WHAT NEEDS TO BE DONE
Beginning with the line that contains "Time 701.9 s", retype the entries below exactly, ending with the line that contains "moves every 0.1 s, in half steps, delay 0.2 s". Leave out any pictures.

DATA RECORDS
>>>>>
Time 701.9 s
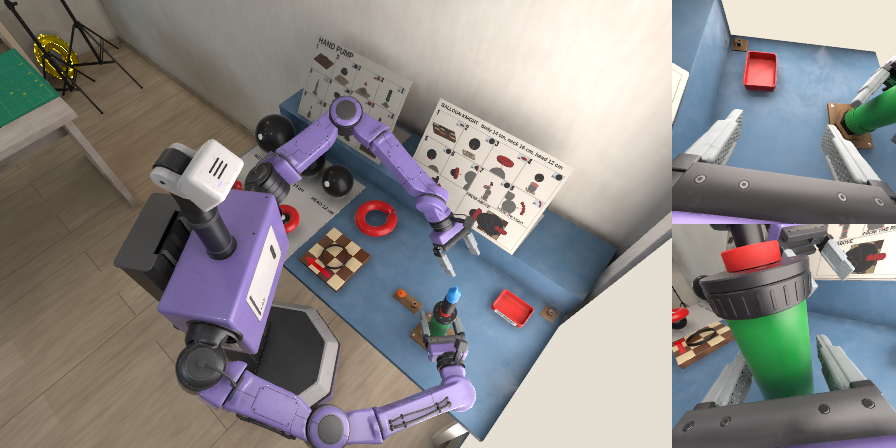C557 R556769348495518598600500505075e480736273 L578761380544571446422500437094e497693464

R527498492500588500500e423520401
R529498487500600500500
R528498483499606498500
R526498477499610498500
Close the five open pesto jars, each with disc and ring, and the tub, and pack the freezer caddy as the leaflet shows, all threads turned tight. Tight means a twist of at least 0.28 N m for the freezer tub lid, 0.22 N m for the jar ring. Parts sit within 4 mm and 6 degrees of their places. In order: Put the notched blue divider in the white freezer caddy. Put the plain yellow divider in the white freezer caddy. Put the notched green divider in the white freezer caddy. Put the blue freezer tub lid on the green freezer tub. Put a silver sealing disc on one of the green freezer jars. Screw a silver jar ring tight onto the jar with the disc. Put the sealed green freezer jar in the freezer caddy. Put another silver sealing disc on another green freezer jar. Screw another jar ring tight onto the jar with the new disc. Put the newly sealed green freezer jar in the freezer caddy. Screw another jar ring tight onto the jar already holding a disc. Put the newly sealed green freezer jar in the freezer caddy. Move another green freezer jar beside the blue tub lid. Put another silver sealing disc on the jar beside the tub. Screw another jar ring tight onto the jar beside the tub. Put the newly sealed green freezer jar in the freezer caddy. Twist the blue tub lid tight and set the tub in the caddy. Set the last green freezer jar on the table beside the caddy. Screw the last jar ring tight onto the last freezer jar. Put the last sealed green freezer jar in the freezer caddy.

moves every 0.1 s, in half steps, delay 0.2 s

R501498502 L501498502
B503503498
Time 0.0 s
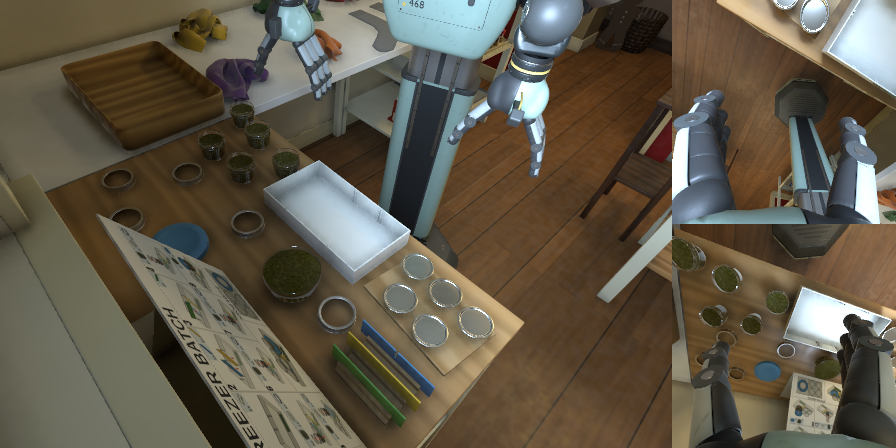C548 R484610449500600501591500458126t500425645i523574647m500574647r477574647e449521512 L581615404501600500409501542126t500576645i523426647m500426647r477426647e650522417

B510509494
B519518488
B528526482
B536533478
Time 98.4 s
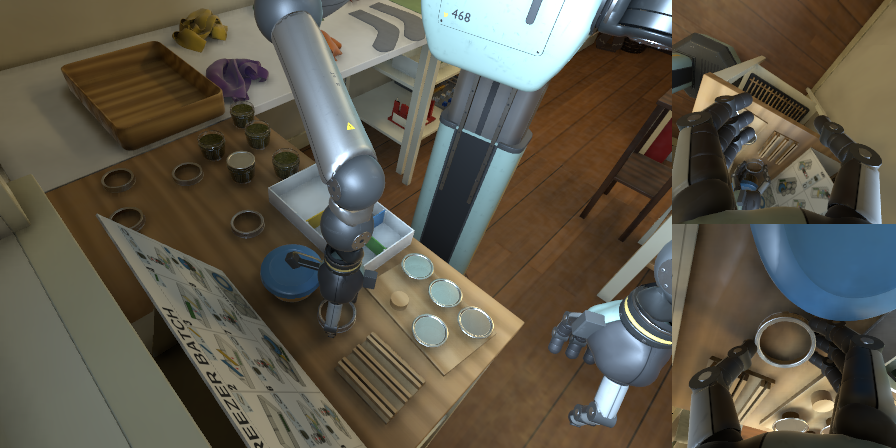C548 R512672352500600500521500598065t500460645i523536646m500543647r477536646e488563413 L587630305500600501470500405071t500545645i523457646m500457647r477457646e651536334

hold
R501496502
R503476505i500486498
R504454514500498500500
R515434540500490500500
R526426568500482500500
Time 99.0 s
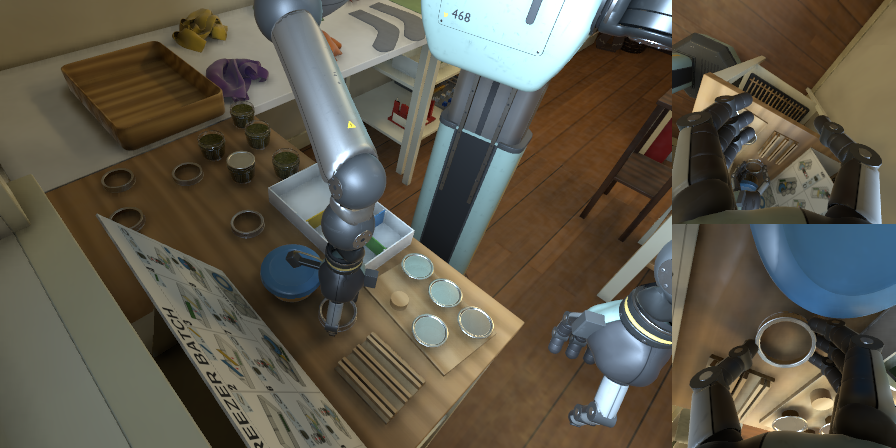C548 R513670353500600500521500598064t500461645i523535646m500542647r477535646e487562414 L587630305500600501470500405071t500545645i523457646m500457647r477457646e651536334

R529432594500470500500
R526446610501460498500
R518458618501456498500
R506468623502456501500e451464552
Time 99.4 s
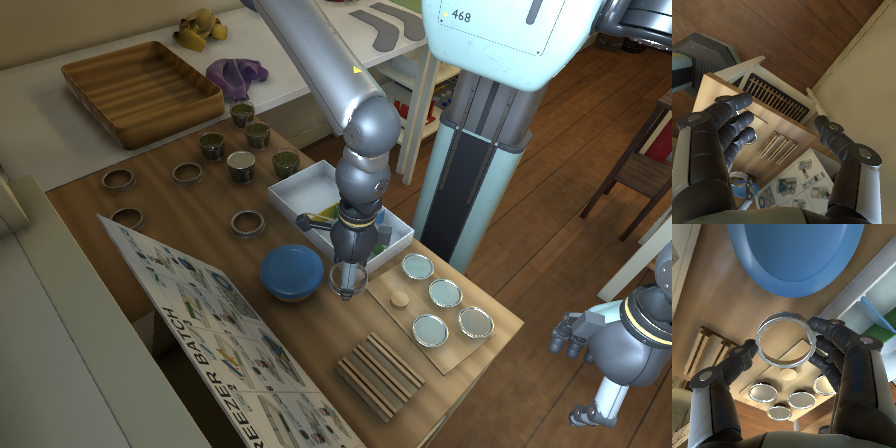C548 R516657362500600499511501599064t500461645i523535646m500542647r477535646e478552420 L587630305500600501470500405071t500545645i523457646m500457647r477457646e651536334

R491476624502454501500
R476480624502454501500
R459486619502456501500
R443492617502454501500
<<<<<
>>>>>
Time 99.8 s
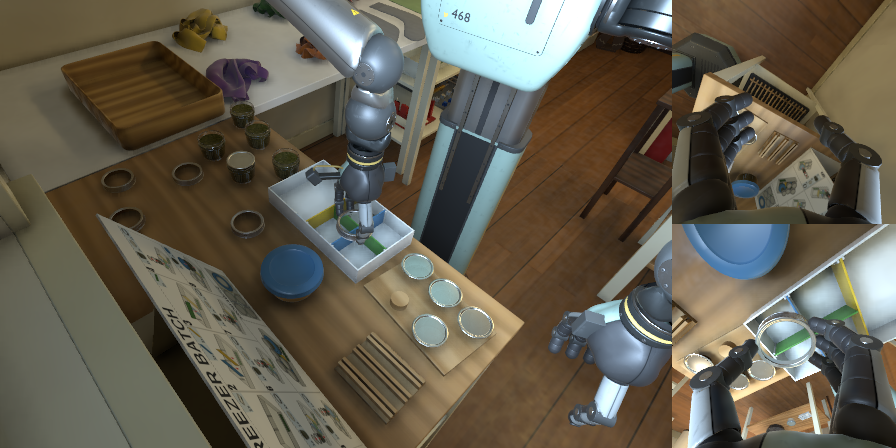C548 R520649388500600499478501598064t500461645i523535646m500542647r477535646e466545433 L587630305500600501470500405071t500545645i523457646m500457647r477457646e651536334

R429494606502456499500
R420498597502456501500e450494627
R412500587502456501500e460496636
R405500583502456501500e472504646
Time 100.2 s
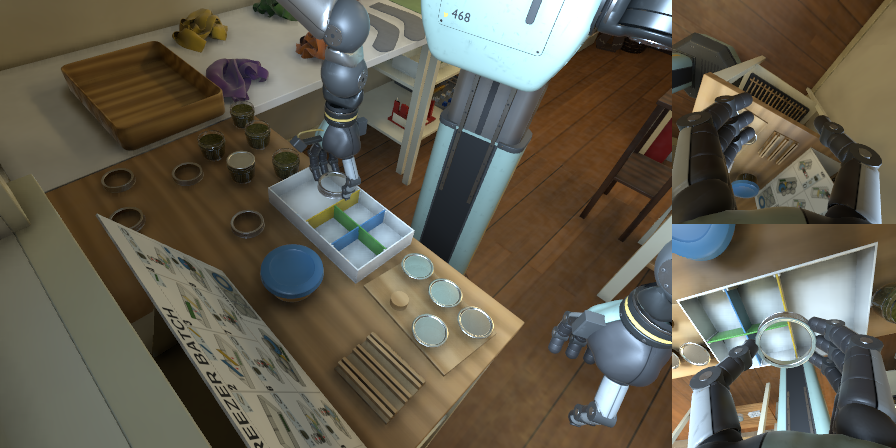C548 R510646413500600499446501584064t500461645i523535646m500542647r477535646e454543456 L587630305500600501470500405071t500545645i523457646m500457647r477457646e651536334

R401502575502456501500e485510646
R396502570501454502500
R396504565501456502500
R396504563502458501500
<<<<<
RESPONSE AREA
Time 701.9 s
C557 R556769348495518598600500505075e480736273 L578761380544571446422500437094e497693464

R527498492500588500500e423520401
R529498487500600500500
R528498483499606498500
R526498477499610498500
Close the five open pesto jars, each with disc and ring, and the tub, and pack the freezer caddy as the leaflet shows, all threads turned tight. Tight means a twist of at least 0.28 N m for the freezer tub lid, 0.22 N m for the jar ring. Parts sit within 4 mm and 6 degrees of their places. In order: Put the notched blue divider in the white freezer caddy. Put the plain yellow divider in the white freezer caddy. Put the notched green divider in the white freezer caddy. Put the blue freezer tub lid on the green freezer tub. Put a silver sealing disc on one of the green freezer jars. Screw a silver jar ring tight onto the jar with the disc. Put the sealed green freezer jar in the freezer caddy. Put another silver sealing disc on another green freezer jar. Screw another jar ring tight onto the jar with the new disc. Put the newly sealed green freezer jar in the freezer caddy. Screw another jar ring tight onto the jar already holding a disc. Put the newly sealed green freezer jar in the freezer caddy. Move another green freezer jar beside the blue tub lid. Put another silver sealing disc on the jar beside the tub. Screw another jar ring tight onto the jar beside the tub. Put the newly sealed green freezer jar in the freezer caddy. Twist the blue tub lid tight and set the tub in the caddy. Set the last green freezer jar on the table beside the caddy. Screw the last jar ring tight onto the last freezer jar. Put the last sealed green freezer jar in the freezer caddy.

moves every 0.1 s, in half steps, delay 0.2 s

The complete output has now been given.